Megakaryocytic microparticles-mediated nucleic acid delivery for gene therapy
May 6-11, 2018
Cell-derived microparticles (MPs) are 0.1 to 1 micron extracellular vesicles (EVs), budding off cellular plasma membranes under stress or activation. MPs play an important role in cell-to-cell communication by transferring cargo from parent to target cells. Among circulating MPs, megakaryocyte-derived MPs (MkMPs) are the most abundant MPs in circulation (1). We have demonstrated that, in vitro, MkMPs specifically targeted and were taken up by human hematopoietic stem & progenitor cells (HSPCs) via fusion or endocytosis following specific receptor recognition (2). MkMPs transfer cargo to HSPCs and induce potent Mk differentiation of HSPCs in the absence of thrombopoietin (3). Here, we explored the capability of human MkMPs to transfer DNA and siRNA to HSPCs, and developed MkMP-based strategies for gene therapy.
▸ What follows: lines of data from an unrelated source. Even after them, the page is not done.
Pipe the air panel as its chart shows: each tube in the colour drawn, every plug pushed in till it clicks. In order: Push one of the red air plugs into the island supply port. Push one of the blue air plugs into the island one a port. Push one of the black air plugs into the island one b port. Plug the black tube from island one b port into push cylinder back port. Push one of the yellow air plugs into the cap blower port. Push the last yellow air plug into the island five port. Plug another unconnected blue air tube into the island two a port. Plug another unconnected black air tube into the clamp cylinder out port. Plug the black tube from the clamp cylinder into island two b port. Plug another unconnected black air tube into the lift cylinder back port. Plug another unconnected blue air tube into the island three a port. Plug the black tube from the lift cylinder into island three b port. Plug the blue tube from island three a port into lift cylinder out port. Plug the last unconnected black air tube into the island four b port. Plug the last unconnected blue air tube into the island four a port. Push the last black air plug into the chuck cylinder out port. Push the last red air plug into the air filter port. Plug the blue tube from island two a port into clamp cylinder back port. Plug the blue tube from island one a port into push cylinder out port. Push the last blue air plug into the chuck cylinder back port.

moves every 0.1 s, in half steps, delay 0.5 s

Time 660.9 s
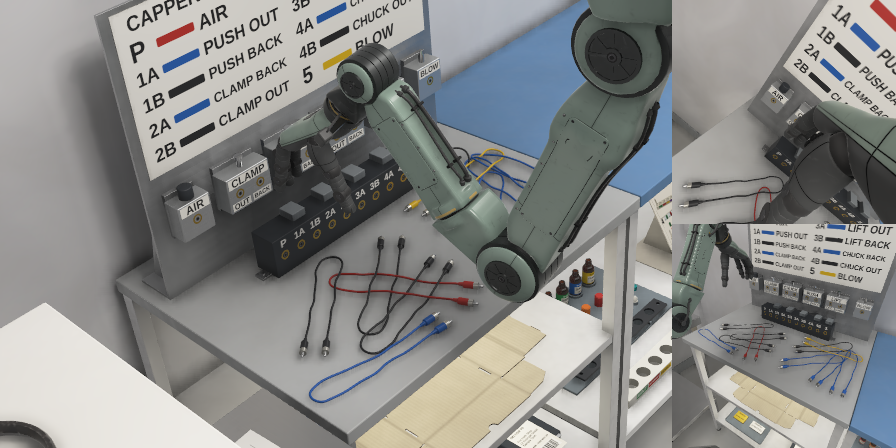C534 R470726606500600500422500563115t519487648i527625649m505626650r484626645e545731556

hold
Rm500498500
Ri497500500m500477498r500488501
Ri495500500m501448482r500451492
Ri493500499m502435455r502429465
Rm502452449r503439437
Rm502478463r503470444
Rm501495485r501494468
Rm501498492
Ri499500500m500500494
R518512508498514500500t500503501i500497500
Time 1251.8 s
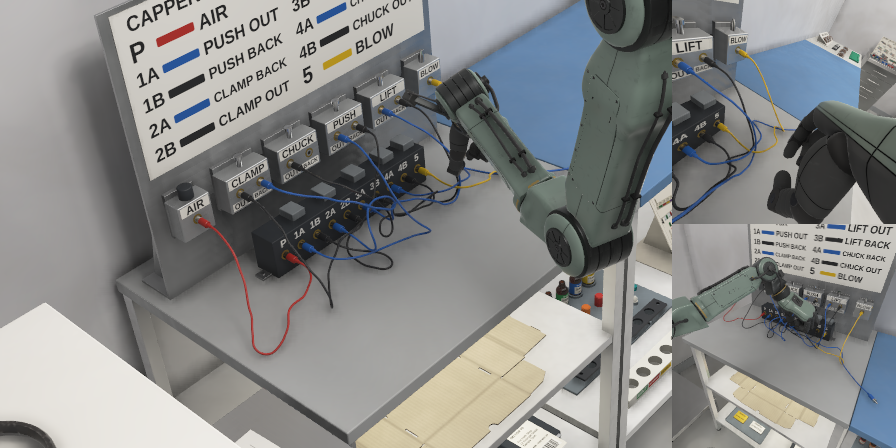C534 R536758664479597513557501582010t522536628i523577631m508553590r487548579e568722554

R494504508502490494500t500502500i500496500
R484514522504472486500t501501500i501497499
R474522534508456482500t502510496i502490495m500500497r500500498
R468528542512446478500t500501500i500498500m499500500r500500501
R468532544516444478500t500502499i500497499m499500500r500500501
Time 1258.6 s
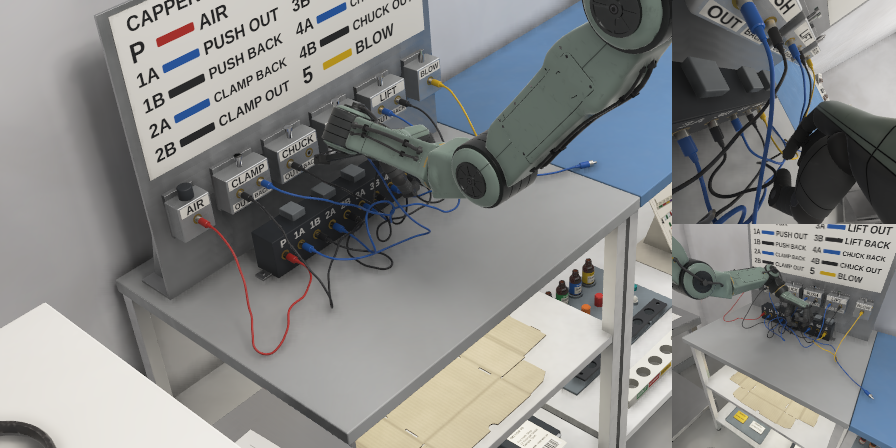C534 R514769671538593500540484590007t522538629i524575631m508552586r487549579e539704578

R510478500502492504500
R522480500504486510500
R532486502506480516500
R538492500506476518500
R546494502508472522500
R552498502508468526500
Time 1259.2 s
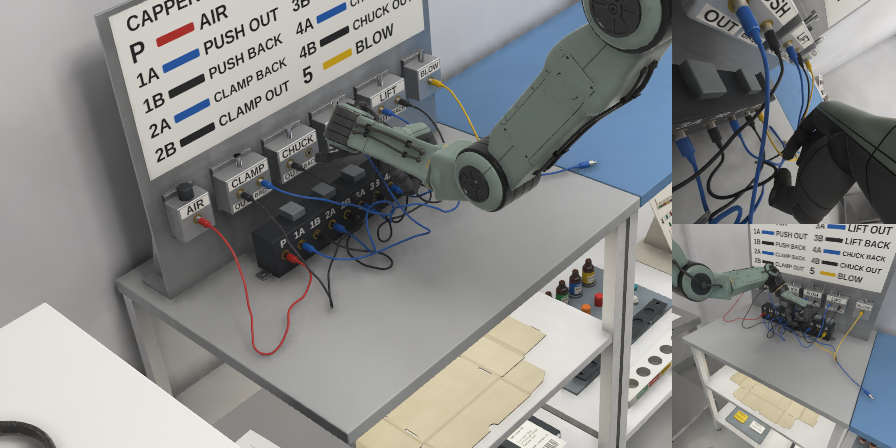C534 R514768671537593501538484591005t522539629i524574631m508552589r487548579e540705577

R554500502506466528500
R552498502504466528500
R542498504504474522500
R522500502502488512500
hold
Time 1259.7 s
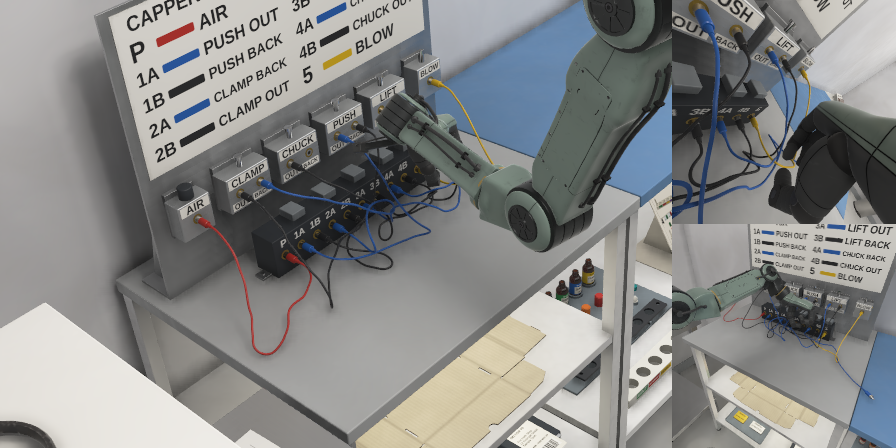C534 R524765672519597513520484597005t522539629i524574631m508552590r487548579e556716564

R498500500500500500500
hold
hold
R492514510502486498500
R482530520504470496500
From our current protocol, we were able to achieve loading of plasmid DNA (pGFPns: encoding eGFP) into over 80% of MPs and functional delivery to HSPCs though co-culture to perform eGFP expression. DNA delivery efficiency were increased by optimized co-culture methods, chemically via fusogens to enhance membrane fusion, and physically to enhance contact between MPs and HSPCs. As a result, we were able to make possible that more than 20% of HSPCs express GFP. Functional RNA delivery was also studied by examining the impact of siR-MYB mediated c-myb silencing in enhancing Mk differentiation of CD34+ cells. Our data demonstrate that MkMP-based delivery of siR-MYB to HSPCs enabled c-myb silencing that resulted in enhanced Mk differentiation beyond that of unloaded MkMPs, as assessed by a 29% increase of CD41 expression (an Mk marker), indicating functional siRNA delivery. To sum, functional pDNA and siRNA delivery to HSPCs via MkMPs demonstrate the potential of this delivery system for targeting the stem-cell compartment, suggesting that MkMPs constitute a potentially useful therapeutic delivery system for gene therapy, with applications in regenerative and transfusion medicine.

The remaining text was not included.